Il sole è una stella, ma anche il sole, come noi tutti, ha il destino segnato e si spegnerà, cancellandoci tutti in un baleno. Tu, in questo preciso istante, non sei una stella, ed ecco perché sopravvivo di luce propria. Ti nomino solo per immaginarti distante dalla mia galassia dove l’arte mi tiene in vita. Quando all’alba uscirò di casa e mi siederò al volante per i soliti itinerari diurni, spero di poter scovare sul viso di tanti “naufraghi” un bagliore che illumini sul grande schermo sociale una semplice scritta: “La vita continua”. Sarà come un biglietto di auguri per essere presenti, protagonisti. Per me sarà un segnale incoraggiante per uscire dalla mia tana.

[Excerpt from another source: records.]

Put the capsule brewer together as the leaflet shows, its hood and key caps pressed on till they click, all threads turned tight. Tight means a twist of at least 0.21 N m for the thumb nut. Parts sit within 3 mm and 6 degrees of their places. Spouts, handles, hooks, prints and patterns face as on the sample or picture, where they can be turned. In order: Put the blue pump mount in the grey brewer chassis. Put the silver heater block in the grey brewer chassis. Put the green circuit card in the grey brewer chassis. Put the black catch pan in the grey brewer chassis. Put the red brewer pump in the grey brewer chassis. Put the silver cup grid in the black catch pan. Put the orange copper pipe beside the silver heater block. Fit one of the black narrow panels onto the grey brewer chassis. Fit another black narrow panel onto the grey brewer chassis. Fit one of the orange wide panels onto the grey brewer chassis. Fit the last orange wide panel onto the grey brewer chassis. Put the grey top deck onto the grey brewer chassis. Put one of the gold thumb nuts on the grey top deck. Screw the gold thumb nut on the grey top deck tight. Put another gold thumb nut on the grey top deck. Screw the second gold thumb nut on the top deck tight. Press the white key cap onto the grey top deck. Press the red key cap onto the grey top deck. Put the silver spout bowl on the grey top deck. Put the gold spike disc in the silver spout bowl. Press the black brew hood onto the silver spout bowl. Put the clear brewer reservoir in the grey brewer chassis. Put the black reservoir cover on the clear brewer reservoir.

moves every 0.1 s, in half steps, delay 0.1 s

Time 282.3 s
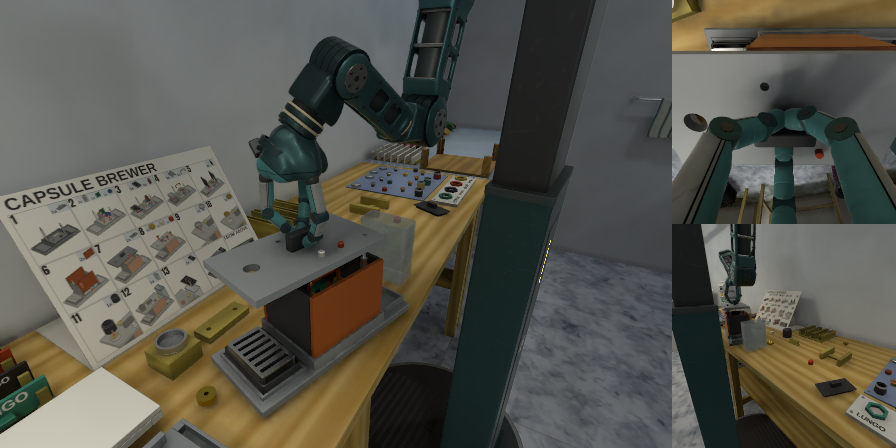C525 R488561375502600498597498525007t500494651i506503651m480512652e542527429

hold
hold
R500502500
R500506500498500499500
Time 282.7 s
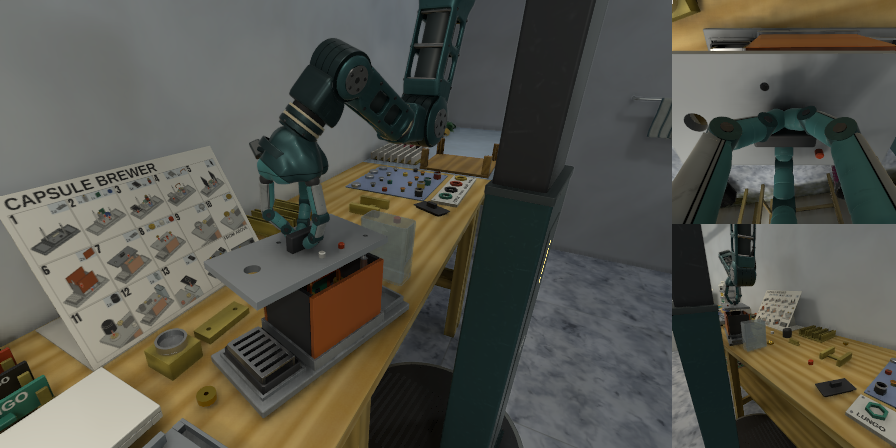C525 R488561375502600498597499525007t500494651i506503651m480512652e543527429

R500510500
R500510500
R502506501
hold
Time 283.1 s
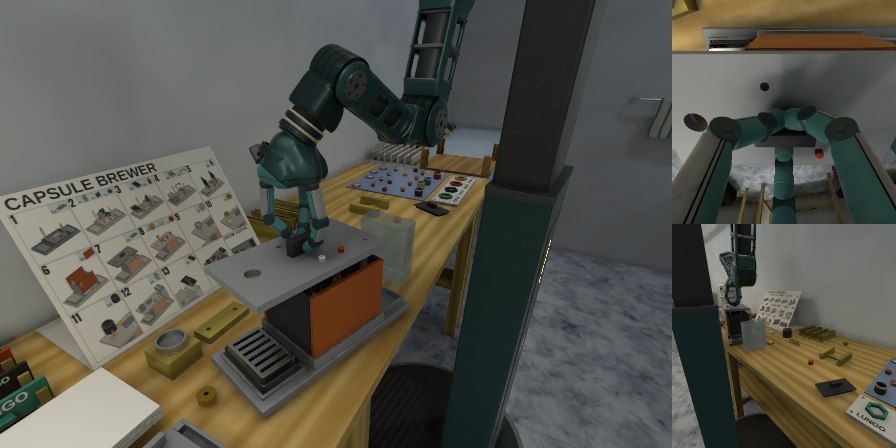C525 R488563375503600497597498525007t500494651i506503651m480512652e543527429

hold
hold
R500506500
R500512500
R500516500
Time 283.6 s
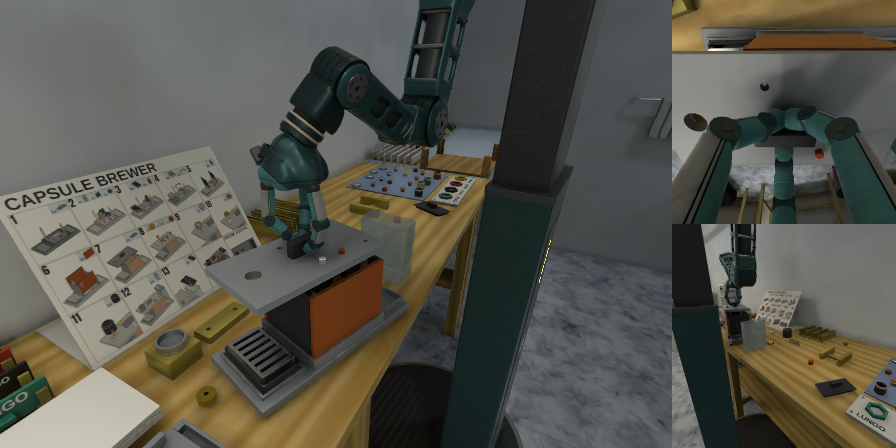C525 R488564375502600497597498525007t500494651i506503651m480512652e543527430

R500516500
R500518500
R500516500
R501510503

GENNAIO 2016 Autore Ebo Del Bianco

“Movimenti politici” di Ebo Del Bianco

Musica di supporto: “Passport -control” autore ed interprete Jan Bang.

Tutti i movimenti che si sono creati dal dopoguerra ad oggi, non essendo soggetti politici, nonostante le loro goiuste tematiche, le loro dure prese di posizione contro le azioni del potere, non hanno mai potuto governare a livello nazionale. Quando il potere governativo ha fragili opposizioni come soggetti politici, aumenta la pericolosità del suo operato. Per essere soggetti politici, bisogna strutturarsi come un vero partito, con tutti i suoi organi, con tutti i suoi programmi precisi, anche senza punti di riferimento precedenti. Il movimento del 1968, che è stato il più consistente, con i suoi temi ha messo in difficoltà vecchie strutture come la scuola, vecchi modi di rapportarsi con la volontà popolare. Però, non essendo soggetto politico, non aveva una organizzazione per governare. E così è stato, e nonostante vuoti di potere dei vari governi in difficoltà, tutto è rimasto intatto. Il movimento ’77, il più deciso ad andare oltre la piazza, oltre le proteste, ha subìto tra l’altro anche infiltrazioni dei servizi segreti deviati, che hanno agito per impedire che il più grande soggetto politico di massa, il Partito Comunista Italiano, non andasse al governo con la Democrazia cristina di Moro. Tutti sappiamo purtroppo come è andata a finire, e ciò dimostra quanto sia difficile in Italia trascinare il popolo , le masse, democraticamente a cambiare radicalmente strada. Cioè passare da essere movimento di protesta a soggetto politico per governare. Oggi non siamo un paese democratico per vari motivi, ma il più sostanzioso è il potere assoluto del governo per mancanza di soggertti politici che lo contrastino in modo efficace. Trentanni di edonismo, di realtà virtuali, hanno ormai intaccato anche il dna politico del popolo, che ormai accetta passivamente tutto dal governo senza vere opposizioni. Il movimento 5 stelle, se si struttura come soggetto politico, può veramente governare anche a livello nazionale, come vera alternativa al governo. Altrimenti resterà solo un “bastian contrario” pur avendo ragione. Quasi tutta la stampa cartacea e mediatica sta dalla parte del governo e agire come movimento è ammirevole per tenacia. Ma per avere più forza bisogna avere strutture di partito in acciaio inossidabile per battere questo governo.